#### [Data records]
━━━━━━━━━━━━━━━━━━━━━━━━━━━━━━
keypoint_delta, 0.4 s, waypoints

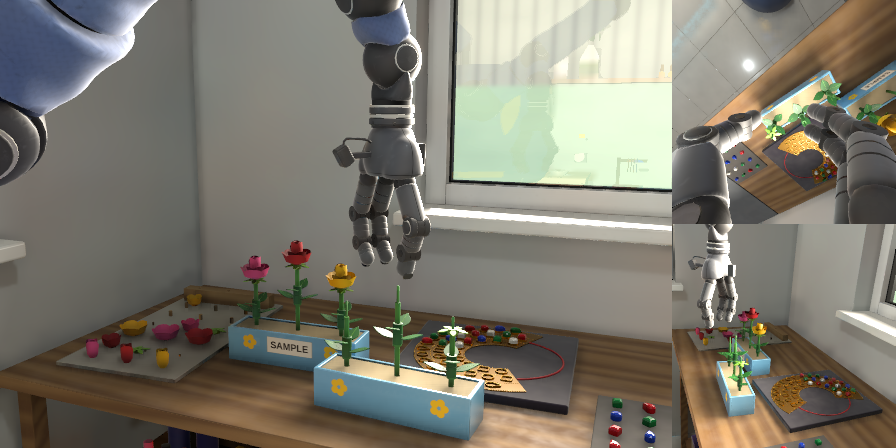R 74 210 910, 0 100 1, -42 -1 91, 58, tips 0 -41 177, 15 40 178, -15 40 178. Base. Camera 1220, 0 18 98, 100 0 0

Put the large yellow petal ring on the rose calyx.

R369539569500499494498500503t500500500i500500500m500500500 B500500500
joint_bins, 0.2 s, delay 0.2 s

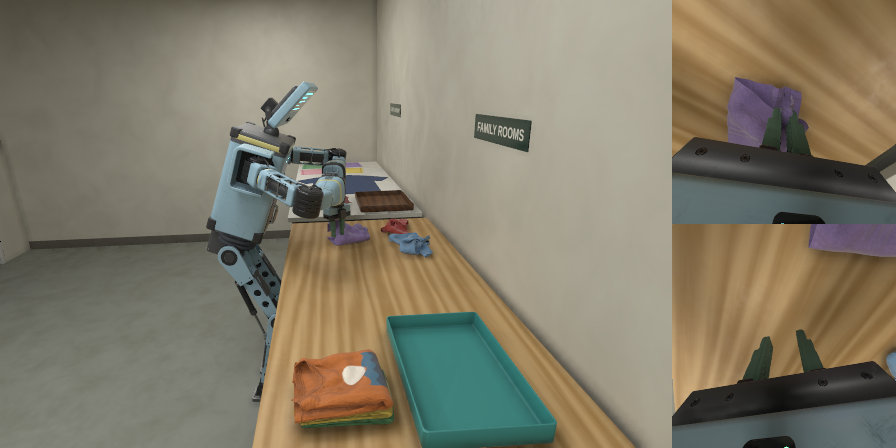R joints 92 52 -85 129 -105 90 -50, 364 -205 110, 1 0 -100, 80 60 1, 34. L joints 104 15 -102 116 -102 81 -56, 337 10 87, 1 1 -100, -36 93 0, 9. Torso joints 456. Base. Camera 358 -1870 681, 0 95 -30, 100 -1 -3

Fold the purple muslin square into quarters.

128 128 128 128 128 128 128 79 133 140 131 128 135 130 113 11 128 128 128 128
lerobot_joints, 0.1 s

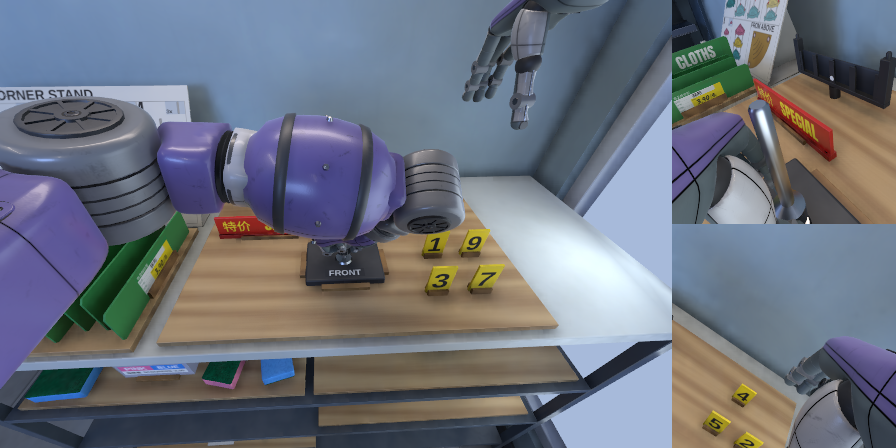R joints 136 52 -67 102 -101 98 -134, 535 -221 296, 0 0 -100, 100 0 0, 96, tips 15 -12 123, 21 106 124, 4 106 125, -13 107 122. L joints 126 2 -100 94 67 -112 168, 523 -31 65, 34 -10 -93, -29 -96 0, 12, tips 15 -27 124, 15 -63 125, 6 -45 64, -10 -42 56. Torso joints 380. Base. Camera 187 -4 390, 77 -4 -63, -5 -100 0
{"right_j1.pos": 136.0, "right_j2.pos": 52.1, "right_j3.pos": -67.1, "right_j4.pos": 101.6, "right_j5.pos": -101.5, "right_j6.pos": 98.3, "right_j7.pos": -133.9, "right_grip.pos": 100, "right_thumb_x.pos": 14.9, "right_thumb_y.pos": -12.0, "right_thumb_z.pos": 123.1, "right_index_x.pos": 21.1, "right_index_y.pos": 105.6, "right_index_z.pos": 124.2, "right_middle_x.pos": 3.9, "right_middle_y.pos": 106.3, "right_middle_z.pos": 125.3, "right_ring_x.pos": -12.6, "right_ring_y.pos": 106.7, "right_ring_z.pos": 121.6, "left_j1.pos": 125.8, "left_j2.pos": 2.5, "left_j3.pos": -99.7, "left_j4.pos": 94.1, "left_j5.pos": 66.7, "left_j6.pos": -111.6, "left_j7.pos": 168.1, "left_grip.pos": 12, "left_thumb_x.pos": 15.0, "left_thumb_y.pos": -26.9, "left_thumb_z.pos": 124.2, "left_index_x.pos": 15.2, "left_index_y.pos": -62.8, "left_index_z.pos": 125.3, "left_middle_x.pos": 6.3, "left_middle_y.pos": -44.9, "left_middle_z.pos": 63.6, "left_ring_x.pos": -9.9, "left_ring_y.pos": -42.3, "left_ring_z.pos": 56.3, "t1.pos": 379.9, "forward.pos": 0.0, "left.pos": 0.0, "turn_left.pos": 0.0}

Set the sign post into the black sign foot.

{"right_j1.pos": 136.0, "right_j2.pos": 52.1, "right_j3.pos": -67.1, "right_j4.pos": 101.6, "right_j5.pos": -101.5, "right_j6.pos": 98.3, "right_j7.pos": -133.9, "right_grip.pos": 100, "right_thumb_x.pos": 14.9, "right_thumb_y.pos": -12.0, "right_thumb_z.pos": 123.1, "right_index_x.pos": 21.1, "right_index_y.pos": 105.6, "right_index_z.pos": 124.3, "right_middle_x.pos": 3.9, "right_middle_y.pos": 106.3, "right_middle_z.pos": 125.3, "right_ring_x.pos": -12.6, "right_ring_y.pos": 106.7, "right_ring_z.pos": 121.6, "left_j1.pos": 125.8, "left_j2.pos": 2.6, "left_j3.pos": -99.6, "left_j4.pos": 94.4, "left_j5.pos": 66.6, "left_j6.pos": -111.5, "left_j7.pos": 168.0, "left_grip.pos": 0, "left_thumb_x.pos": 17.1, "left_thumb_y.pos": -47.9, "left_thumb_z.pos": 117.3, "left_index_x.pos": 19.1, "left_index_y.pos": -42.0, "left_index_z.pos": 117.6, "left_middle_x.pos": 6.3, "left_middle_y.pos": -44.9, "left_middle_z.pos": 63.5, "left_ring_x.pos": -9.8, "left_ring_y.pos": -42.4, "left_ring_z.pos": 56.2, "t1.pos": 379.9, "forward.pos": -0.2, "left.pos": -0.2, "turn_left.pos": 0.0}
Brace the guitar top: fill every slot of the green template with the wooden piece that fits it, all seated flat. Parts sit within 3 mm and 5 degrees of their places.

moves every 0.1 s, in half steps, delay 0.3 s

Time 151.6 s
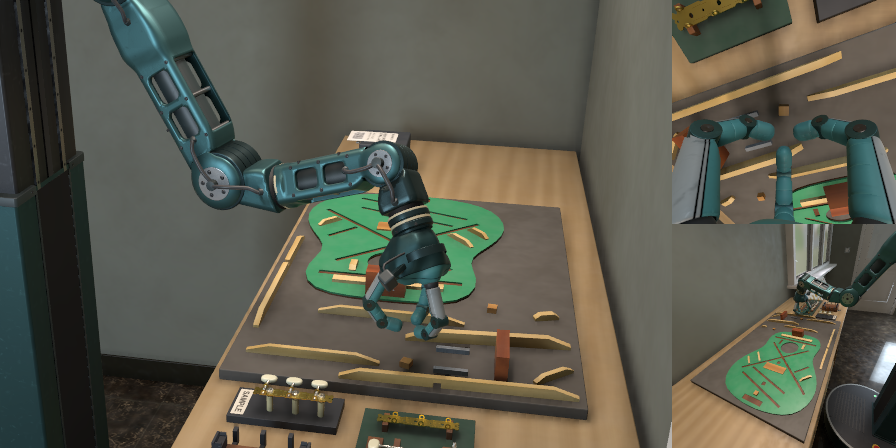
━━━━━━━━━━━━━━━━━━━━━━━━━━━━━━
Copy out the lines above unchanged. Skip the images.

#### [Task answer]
keypoint_delta, 0.4 s, waypoints

R 74 210 910, 0 100 1, -42 -1 91, 58, tips 0 -41 177, 15 40 178, -15 40 178. Base. Camera 1220, 0 18 98, 100 0 0

Put the large yellow petal ring on the rose calyx.

R369539569500499494498500503t500500500i500500500m500500500 B500500500
joint_bins, 0.2 s, delay 0.2 s

R joints 92 52 -85 129 -105 90 -50, 364 -205 110, 1 0 -100, 80 60 1, 34. L joints 104 15 -102 116 -102 81 -56, 337 10 87, 1 1 -100, -36 93 0, 9. Torso joints 456. Base. Camera 358 -1870 681, 0 95 -30, 100 -1 -3

Fold the purple muslin square into quarters.

128 128 128 128 128 128 128 79 133 140 131 128 135 130 113 11 128 128 128 128
lerobot_joints, 0.1 s

R joints 136 52 -67 102 -101 98 -134, 535 -221 296, 0 0 -100, 100 0 0, 96, tips 15 -12 123, 21 106 124, 4 106 125, -13 107 122. L joints 126 2 -100 94 67 -112 168, 523 -31 65, 34 -10 -93, -29 -96 0, 12, tips 15 -27 124, 15 -63 125, 6 -45 64, -10 -42 56. Torso joints 380. Base. Camera 187 -4 390, 77 -4 -63, -5 -100 0
{"right_j1.pos": 136.0, "right_j2.pos": 52.1, "right_j3.pos": -67.1, "right_j4.pos": 101.6, "right_j5.pos": -101.5, "right_j6.pos": 98.3, "right_j7.pos": -133.9, "right_grip.pos": 100, "right_thumb_x.pos": 14.9, "right_thumb_y.pos": -12.0, "right_thumb_z.pos": 123.1, "right_index_x.pos": 21.1, "right_index_y.pos": 105.6, "right_index_z.pos": 124.2, "right_middle_x.pos": 3.9, "right_middle_y.pos": 106.3, "right_middle_z.pos": 125.3, "right_ring_x.pos": -12.6, "right_ring_y.pos": 106.7, "right_ring_z.pos": 121.6, "left_j1.pos": 125.8, "left_j2.pos": 2.5, "left_j3.pos": -99.7, "left_j4.pos": 94.1, "left_j5.pos": 66.7, "left_j6.pos": -111.6, "left_j7.pos": 168.1, "left_grip.pos": 12, "left_thumb_x.pos": 15.0, "left_thumb_y.pos": -26.9, "left_thumb_z.pos": 124.2, "left_index_x.pos": 15.2, "left_index_y.pos": -62.8, "left_index_z.pos": 125.3, "left_middle_x.pos": 6.3, "left_middle_y.pos": -44.9, "left_middle_z.pos": 63.6, "left_ring_x.pos": -9.9, "left_ring_y.pos": -42.3, "left_ring_z.pos": 56.3, "t1.pos": 379.9, "forward.pos": 0.0, "left.pos": 0.0, "turn_left.pos": 0.0}

Set the sign post into the black sign foot.

{"right_j1.pos": 136.0, "right_j2.pos": 52.1, "right_j3.pos": -67.1, "right_j4.pos": 101.6, "right_j5.pos": -101.5, "right_j6.pos": 98.3, "right_j7.pos": -133.9, "right_grip.pos": 100, "right_thumb_x.pos": 14.9, "right_thumb_y.pos": -12.0, "right_thumb_z.pos": 123.1, "right_index_x.pos": 21.1, "right_index_y.pos": 105.6, "right_index_z.pos": 124.3, "right_middle_x.pos": 3.9, "right_middle_y.pos": 106.3, "right_middle_z.pos": 125.3, "right_ring_x.pos": -12.6, "right_ring_y.pos": 106.7, "right_ring_z.pos": 121.6, "left_j1.pos": 125.8, "left_j2.pos": 2.6, "left_j3.pos": -99.6, "left_j4.pos": 94.4, "left_j5.pos": 66.6, "left_j6.pos": -111.5, "left_j7.pos": 168.0, "left_grip.pos": 0, "left_thumb_x.pos": 17.1, "left_thumb_y.pos": -47.9, "left_thumb_z.pos": 117.3, "left_index_x.pos": 19.1, "left_index_y.pos": -42.0, "left_index_z.pos": 117.6, "left_middle_x.pos": 6.3, "left_middle_y.pos": -44.9, "left_middle_z.pos": 63.5, "left_ring_x.pos": -9.8, "left_ring_y.pos": -42.4, "left_ring_z.pos": 56.2, "t1.pos": 379.9, "forward.pos": -0.2, "left.pos": -0.2, "turn_left.pos": 0.0}
Brace the guitar top: fill every slot of the green template with the wooden piece that fits it, all seated flat. Parts sit within 3 mm and 5 degrees of their places.

moves every 0.1 s, in half steps, delay 0.3 s

Time 151.6 s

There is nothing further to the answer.